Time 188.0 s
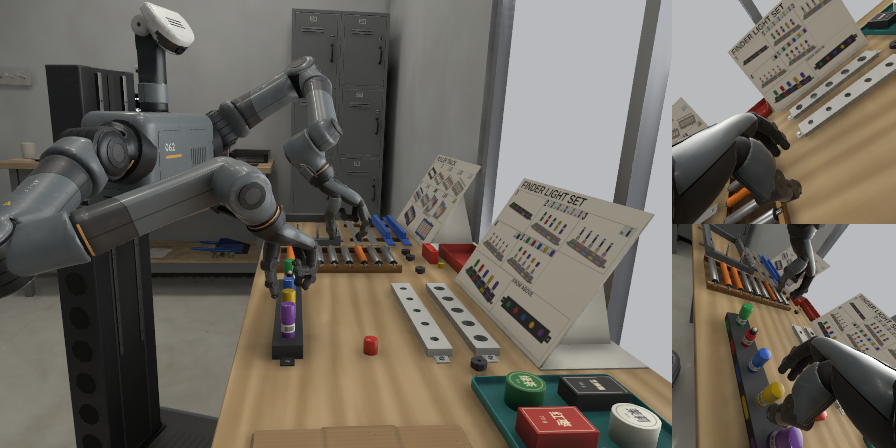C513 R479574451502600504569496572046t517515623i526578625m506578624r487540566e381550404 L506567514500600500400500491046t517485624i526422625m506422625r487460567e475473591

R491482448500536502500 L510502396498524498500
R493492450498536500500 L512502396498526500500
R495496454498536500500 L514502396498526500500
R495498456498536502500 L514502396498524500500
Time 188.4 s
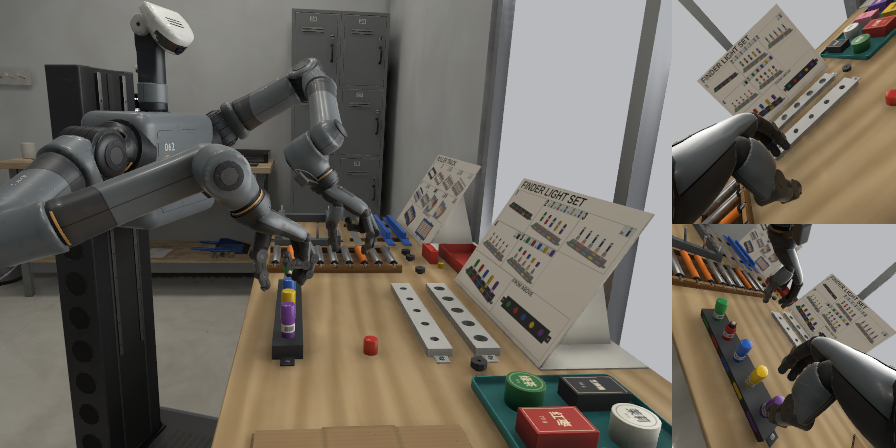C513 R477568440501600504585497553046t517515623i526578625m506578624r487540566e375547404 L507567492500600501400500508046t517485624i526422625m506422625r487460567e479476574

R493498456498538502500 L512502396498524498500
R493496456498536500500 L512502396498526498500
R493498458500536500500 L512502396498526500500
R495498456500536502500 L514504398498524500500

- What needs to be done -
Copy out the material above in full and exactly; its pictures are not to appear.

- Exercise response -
Time 188.0 s
C513 R479574451502600504569496572046t517515623i526578625m506578624r487540566e381550404 L506567514500600500400500491046t517485624i526422625m506422625r487460567e475473591

R491482448500536502500 L510502396498524498500
R493492450498536500500 L512502396498526500500
R495496454498536500500 L514502396498526500500
R495498456498536502500 L514502396498524500500
Time 188.4 s
C513 R477568440501600504585497553046t517515623i526578625m506578624r487540566e375547404 L507567492500600501400500508046t517485624i526422625m506422625r487460567e479476574

R493498456498538502500 L512502396498524498500
R493496456498536500500 L512502396498526498500
R493498458500536500500 L512502396498526500500
R495498456500536502500 L514504398498524500500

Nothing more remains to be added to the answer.